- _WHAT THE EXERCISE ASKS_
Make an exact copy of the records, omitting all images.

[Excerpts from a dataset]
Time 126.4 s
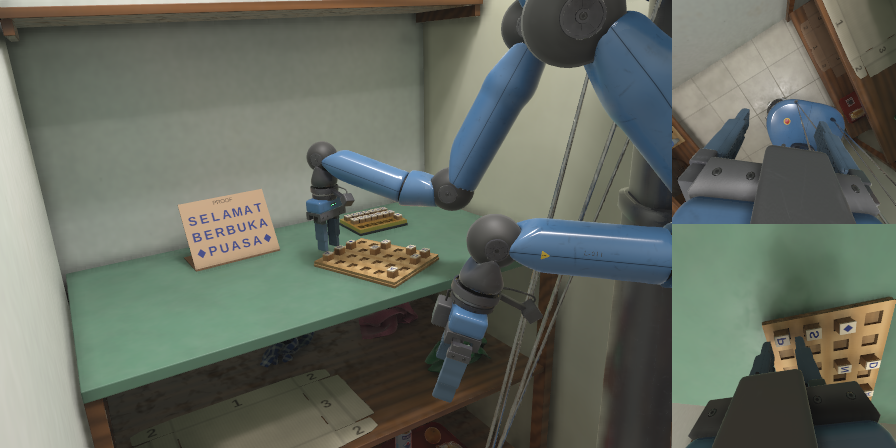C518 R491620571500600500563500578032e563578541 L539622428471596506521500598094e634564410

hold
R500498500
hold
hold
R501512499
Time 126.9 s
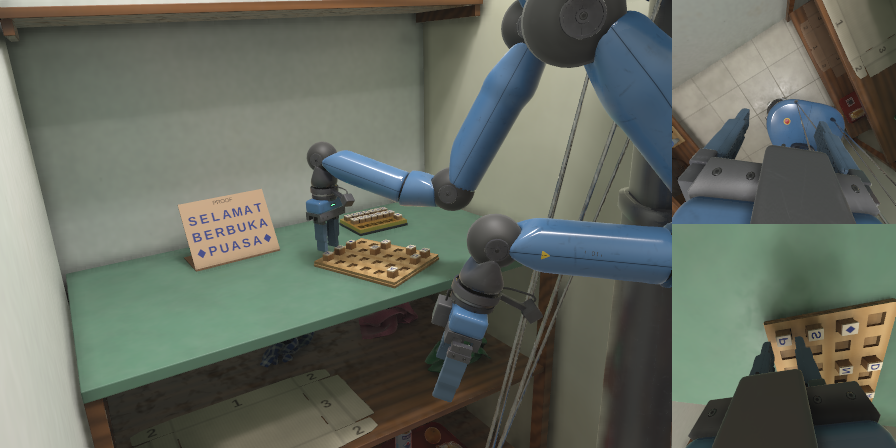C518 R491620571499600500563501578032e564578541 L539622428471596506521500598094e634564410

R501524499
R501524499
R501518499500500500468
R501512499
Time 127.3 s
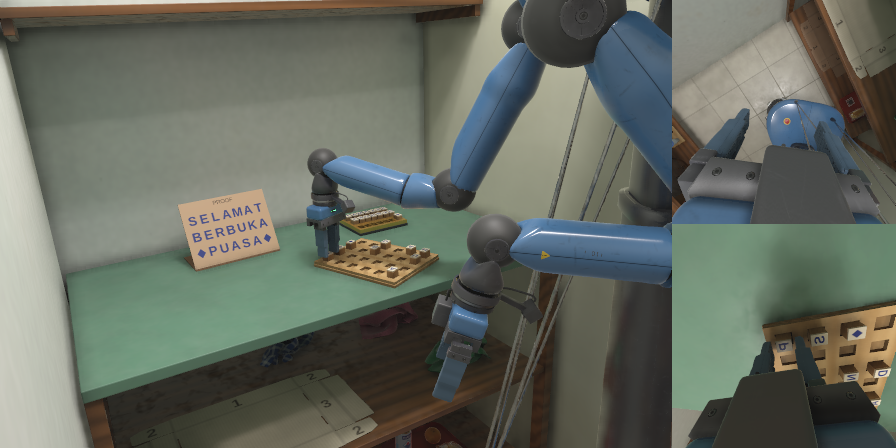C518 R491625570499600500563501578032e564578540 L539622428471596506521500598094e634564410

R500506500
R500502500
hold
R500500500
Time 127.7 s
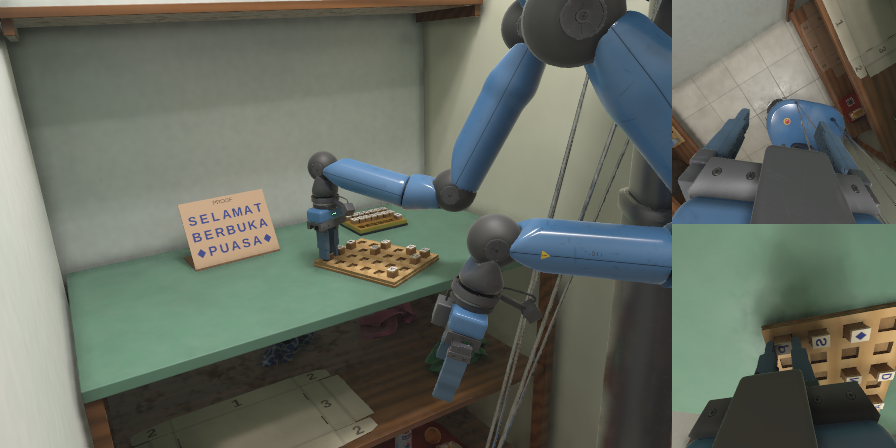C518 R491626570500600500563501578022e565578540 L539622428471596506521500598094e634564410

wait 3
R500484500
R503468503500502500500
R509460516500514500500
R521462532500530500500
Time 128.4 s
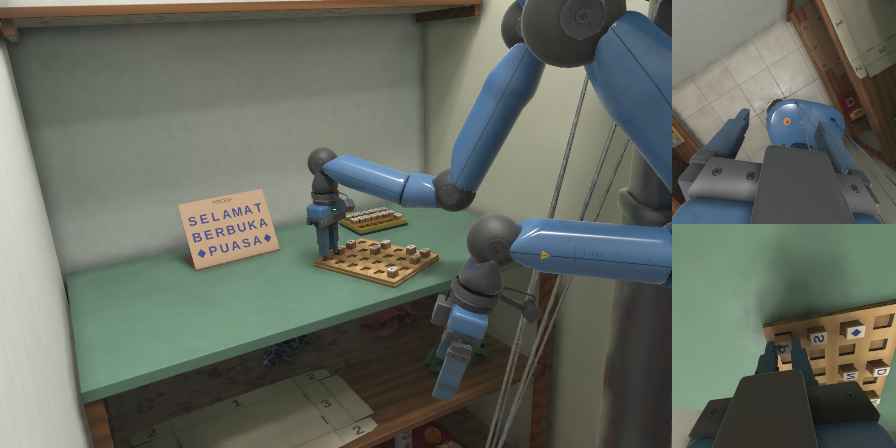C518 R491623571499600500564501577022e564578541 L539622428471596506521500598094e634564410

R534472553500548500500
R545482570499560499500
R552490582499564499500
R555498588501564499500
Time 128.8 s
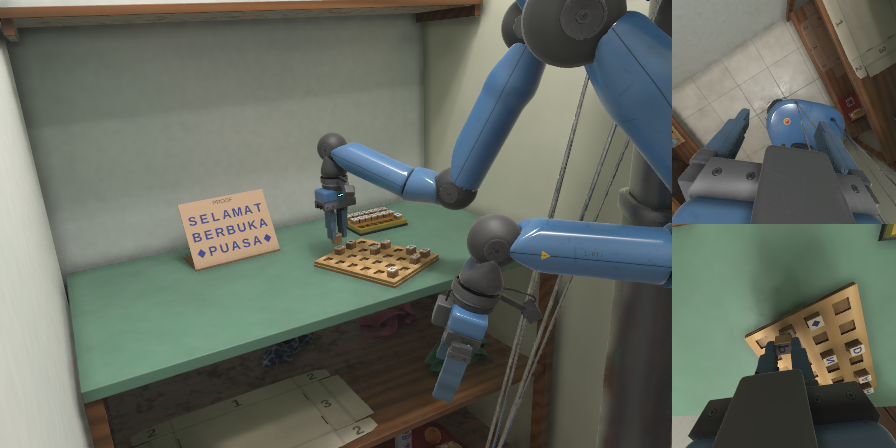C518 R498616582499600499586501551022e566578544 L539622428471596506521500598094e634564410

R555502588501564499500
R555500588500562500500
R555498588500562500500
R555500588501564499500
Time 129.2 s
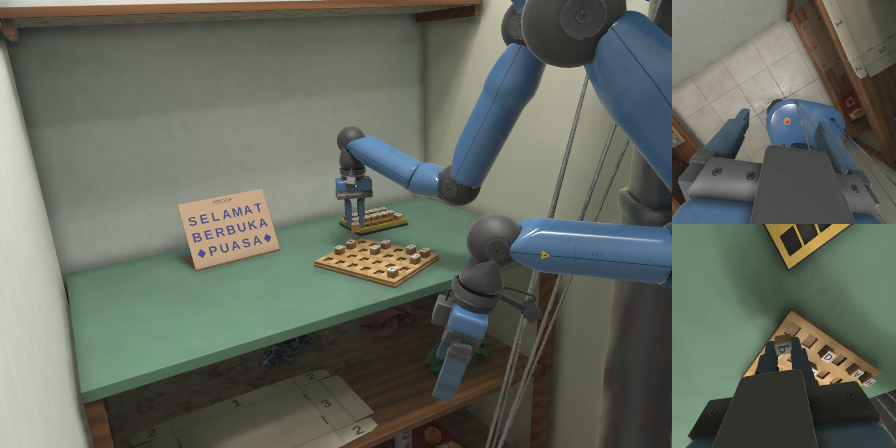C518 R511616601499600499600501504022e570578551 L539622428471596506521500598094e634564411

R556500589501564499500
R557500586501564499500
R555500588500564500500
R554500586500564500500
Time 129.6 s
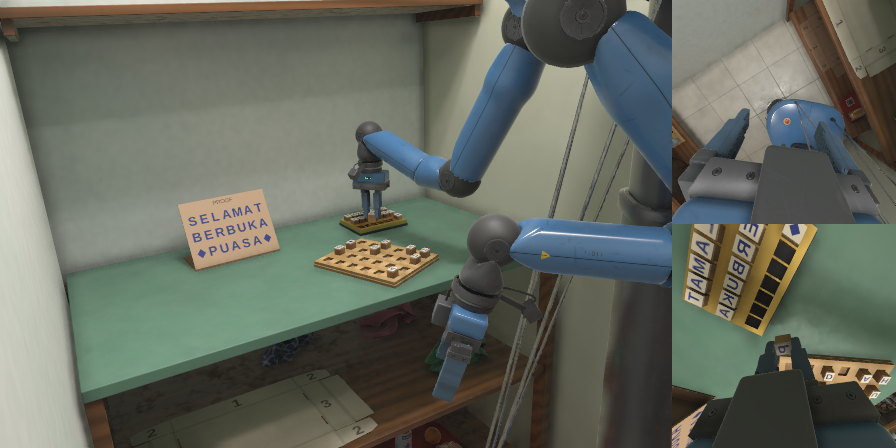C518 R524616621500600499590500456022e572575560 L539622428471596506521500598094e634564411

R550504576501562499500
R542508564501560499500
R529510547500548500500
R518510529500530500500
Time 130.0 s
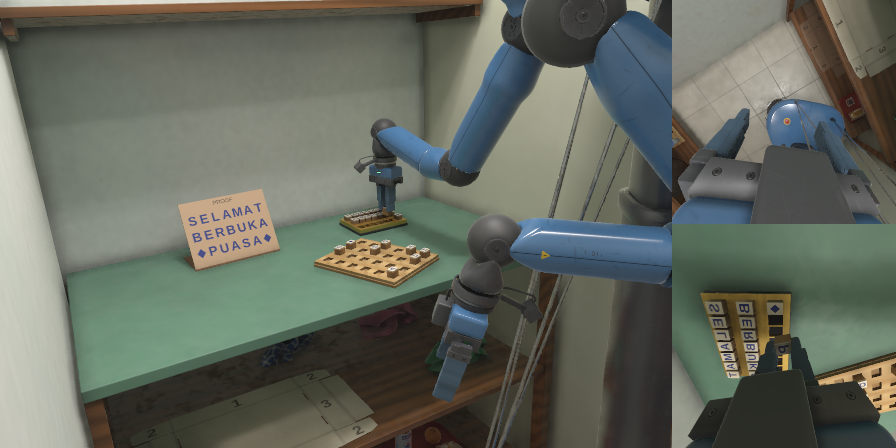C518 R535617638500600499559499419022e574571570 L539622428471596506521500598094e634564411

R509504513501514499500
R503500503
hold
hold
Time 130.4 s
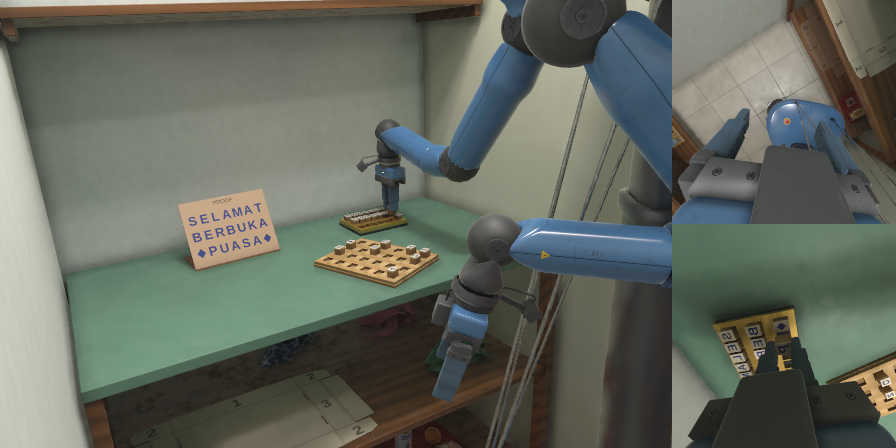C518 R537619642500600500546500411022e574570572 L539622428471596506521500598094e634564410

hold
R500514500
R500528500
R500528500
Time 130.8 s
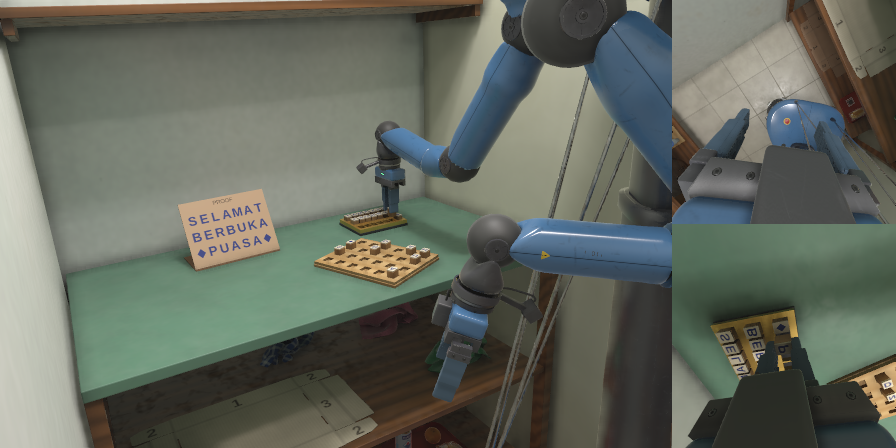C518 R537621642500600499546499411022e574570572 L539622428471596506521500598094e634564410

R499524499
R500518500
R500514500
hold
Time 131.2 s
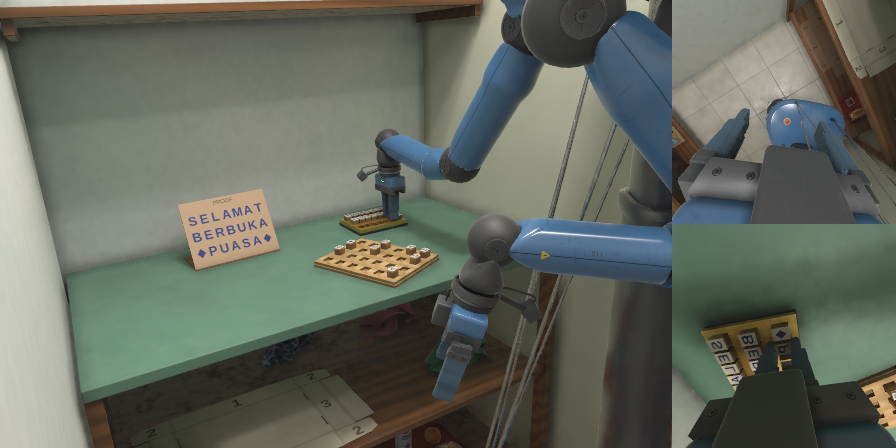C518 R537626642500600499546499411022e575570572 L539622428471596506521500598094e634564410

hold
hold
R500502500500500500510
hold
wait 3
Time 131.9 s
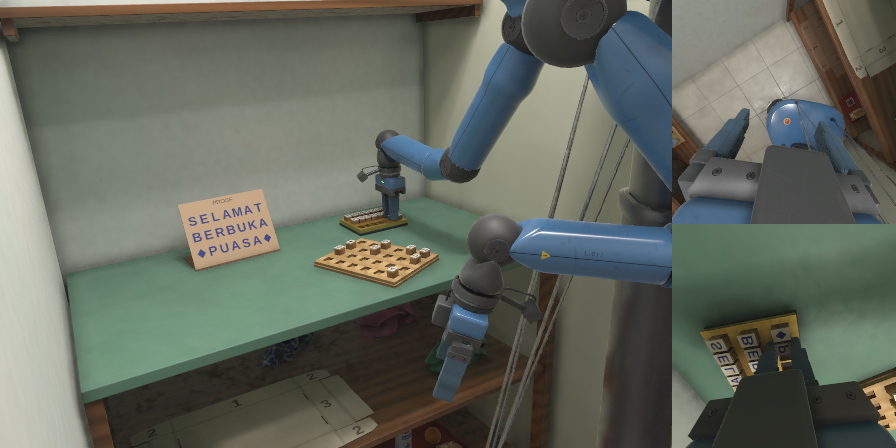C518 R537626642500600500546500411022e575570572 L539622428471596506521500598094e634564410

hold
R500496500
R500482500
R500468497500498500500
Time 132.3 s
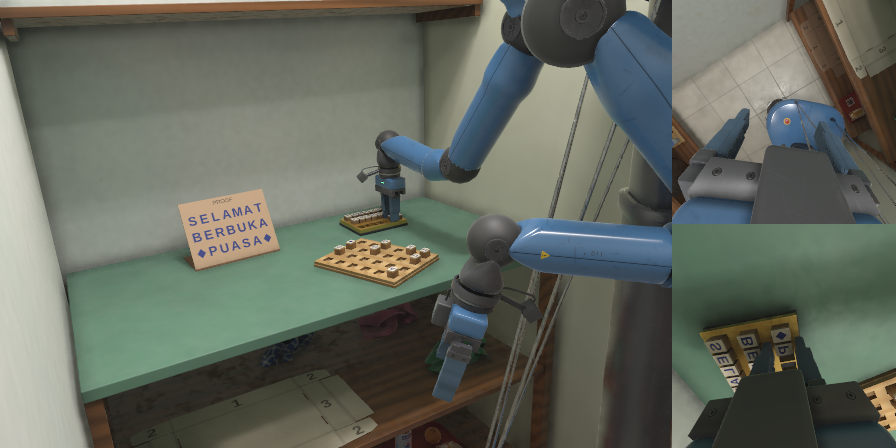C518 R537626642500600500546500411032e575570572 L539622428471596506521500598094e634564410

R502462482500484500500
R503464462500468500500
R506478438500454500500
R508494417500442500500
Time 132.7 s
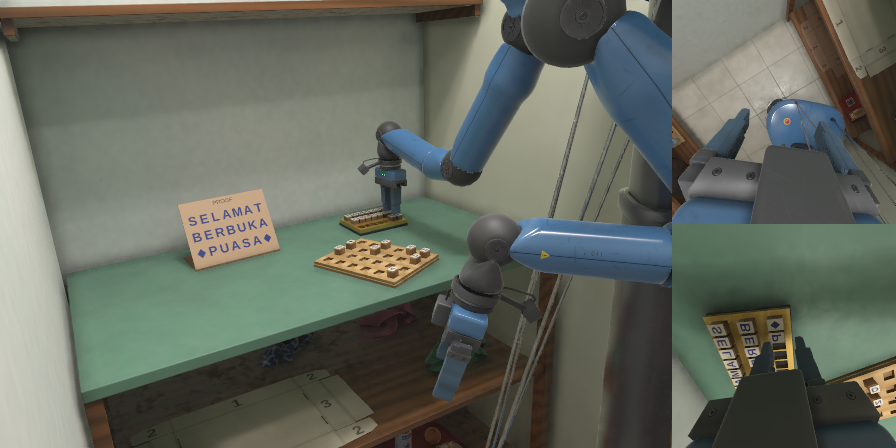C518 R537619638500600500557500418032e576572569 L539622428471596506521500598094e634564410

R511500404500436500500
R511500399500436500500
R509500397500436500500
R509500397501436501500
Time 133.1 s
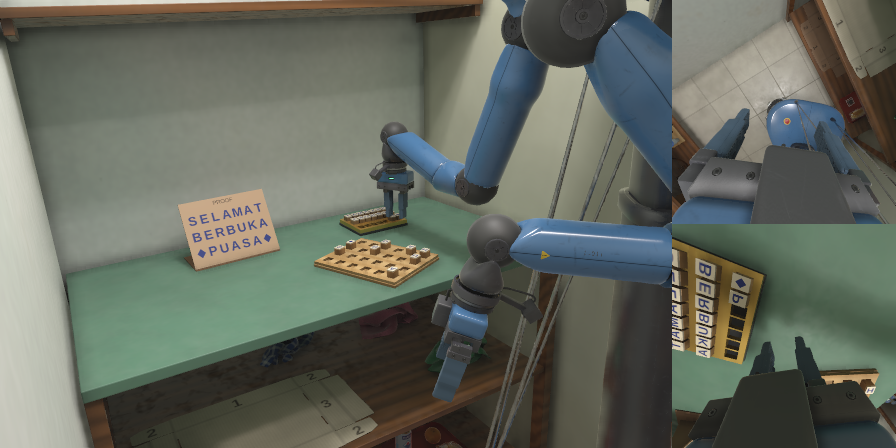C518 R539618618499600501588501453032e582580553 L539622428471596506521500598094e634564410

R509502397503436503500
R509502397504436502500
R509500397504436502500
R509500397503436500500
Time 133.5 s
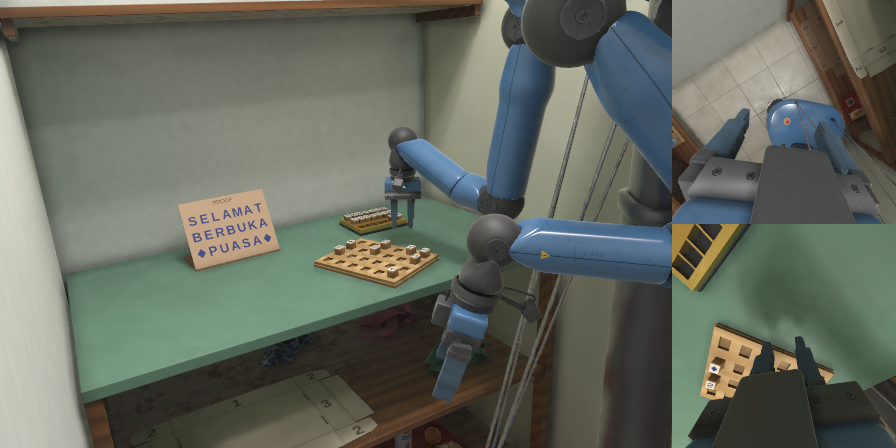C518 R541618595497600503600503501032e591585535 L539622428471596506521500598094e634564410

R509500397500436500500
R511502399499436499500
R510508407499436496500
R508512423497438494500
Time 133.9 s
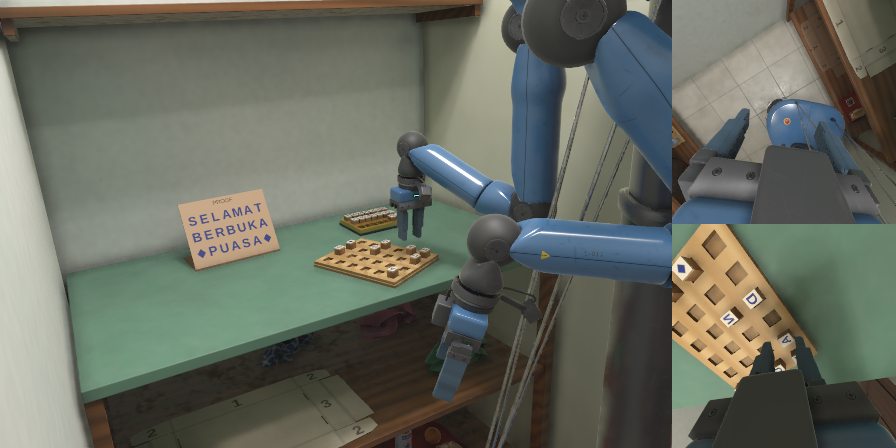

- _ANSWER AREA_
Time 126.4 s
C518 R491620571500600500563500578032e563578541 L539622428471596506521500598094e634564410

hold
R500498500
hold
hold
R501512499
Time 126.9 s
C518 R491620571499600500563501578032e564578541 L539622428471596506521500598094e634564410

R501524499
R501524499
R501518499500500500468
R501512499
Time 127.3 s
C518 R491625570499600500563501578032e564578540 L539622428471596506521500598094e634564410

R500506500
R500502500
hold
R500500500
Time 127.7 s
C518 R491626570500600500563501578022e565578540 L539622428471596506521500598094e634564410

wait 3
R500484500
R503468503500502500500
R509460516500514500500
R521462532500530500500
Time 128.4 s
C518 R491623571499600500564501577022e564578541 L539622428471596506521500598094e634564410

R534472553500548500500
R545482570499560499500
R552490582499564499500
R555498588501564499500
Time 128.8 s
C518 R498616582499600499586501551022e566578544 L539622428471596506521500598094e634564410

R555502588501564499500
R555500588500562500500
R555498588500562500500
R555500588501564499500
Time 129.2 s
C518 R511616601499600499600501504022e570578551 L539622428471596506521500598094e634564411

R556500589501564499500
R557500586501564499500
R555500588500564500500
R554500586500564500500
Time 129.6 s
C518 R524616621500600499590500456022e572575560 L539622428471596506521500598094e634564411

R550504576501562499500
R542508564501560499500
R529510547500548500500
R518510529500530500500
Time 130.0 s
C518 R535617638500600499559499419022e574571570 L539622428471596506521500598094e634564411

R509504513501514499500
R503500503
hold
hold
Time 130.4 s
C518 R537619642500600500546500411022e574570572 L539622428471596506521500598094e634564410

hold
R500514500
R500528500
R500528500
Time 130.8 s
C518 R537621642500600499546499411022e574570572 L539622428471596506521500598094e634564410

R499524499
R500518500
R500514500
hold
Time 131.2 s
C518 R537626642500600499546499411022e575570572 L539622428471596506521500598094e634564410

hold
hold
R500502500500500500510
hold
wait 3
Time 131.9 s
C518 R537626642500600500546500411022e575570572 L539622428471596506521500598094e634564410

hold
R500496500
R500482500
R500468497500498500500
Time 132.3 s
C518 R537626642500600500546500411032e575570572 L539622428471596506521500598094e634564410

R502462482500484500500
R503464462500468500500
R506478438500454500500
R508494417500442500500
Time 132.7 s
C518 R537619638500600500557500418032e576572569 L539622428471596506521500598094e634564410

R511500404500436500500
R511500399500436500500
R509500397500436500500
R509500397501436501500
Time 133.1 s
C518 R539618618499600501588501453032e582580553 L539622428471596506521500598094e634564410

R509502397503436503500
R509502397504436502500
R509500397504436502500
R509500397503436500500
Time 133.5 s
C518 R541618595497600503600503501032e591585535 L539622428471596506521500598094e634564410

R509500397500436500500
R511502399499436499500
R510508407499436496500
R508512423497438494500
Time 133.9 s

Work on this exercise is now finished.